Jakobs believes we have to more than simply provide education, especially for a working parent who is going to ACC full-time. Childcare and transportation costs are frequent obstacles for student-parents.

Kelsey added that the government can be more creative in its policies…by adding housing and transportation subsidies and by helping to partner businesses with nonprofits that support the workforce.

He also thinks the community needs to do a better job talking about career in technology education. “For some reason, a lot of people when they hear ‘career in tech education’ think of shop class,” Kelsey said. “And the other part of that is we get into an either/or dynamic. People feel like making room for it might detract from the focus on ‘straight to 4-year university’ and that’s a shame. Having exposure to different kinds of disciplines is only going to help make informed decisions.”

Is Austin lacking in mid-level jobs?

black-male-teacherKelsey unequivocally said no. “I’m not sure where this narrative started. We are creating jobs up and down the spectrum. Austin is one of the leaders in middle wage job creation. The question is: Is middle wage enough anymore in Austin?  Middle wage used to be defined at $22-$24/hour, which won’t get you very far. The better question is: Are we creating middle wage jobs for Austin? And that’s a different matter.”

Another important point, according to Casar, is whether we are creating middle-wage jobs that are attainable and appealing to young Austinites coming out of high school. “We need to make sure that the manufacturing jobs that we bring here are accessible by the community and are dignified jobs that folks are proud taking and would have a ladder upward.”

SAM_1270webCalls to Action

Steve Jakobs: Get ready for 2016. This past November, ACC came to use with three propositions and we passed two. The third one missed by 6,000 votes and would have funded the soft infrastructure that ACC needs…ACC may be coming back in 2016. Please consider that.

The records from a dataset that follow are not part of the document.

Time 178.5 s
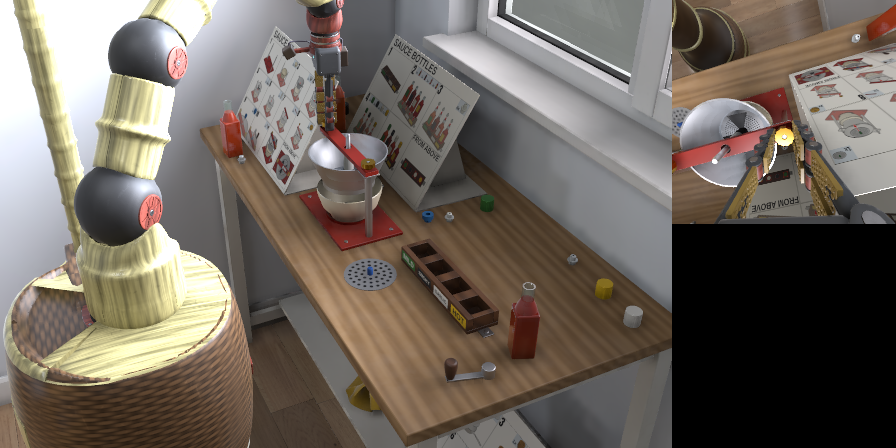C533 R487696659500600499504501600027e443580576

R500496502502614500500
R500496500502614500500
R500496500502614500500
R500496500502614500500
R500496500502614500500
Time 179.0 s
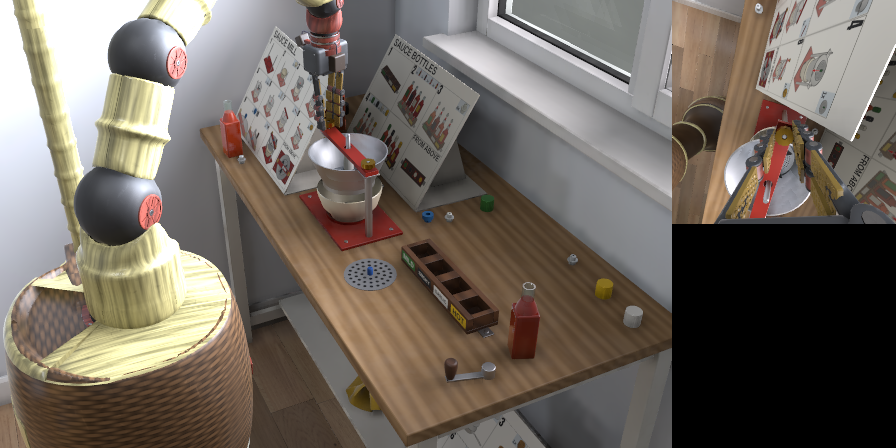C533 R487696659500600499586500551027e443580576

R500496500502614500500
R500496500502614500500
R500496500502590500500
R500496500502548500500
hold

Brian Kelsey: Go to your employer and ask them what they’re doing in this arena. Do we offer internships? What kind of work-study programs do we have? How can we get more involved? Then go to the school district and ask, What are we doing on careers in technical education? What’s offered? What programs? Are we offering enough? What role can CTE play in broadening the education experience before people move on from high school?

Greg Casar: Know what your local elected officials are doing and hold us accountable for the values that you have. Fifty percent of the people who are building our buildings will admit to a UT researcher that they are undocumented. Whatever we can do at the state and local level toward immigration reform is so critical for closing the economic gap.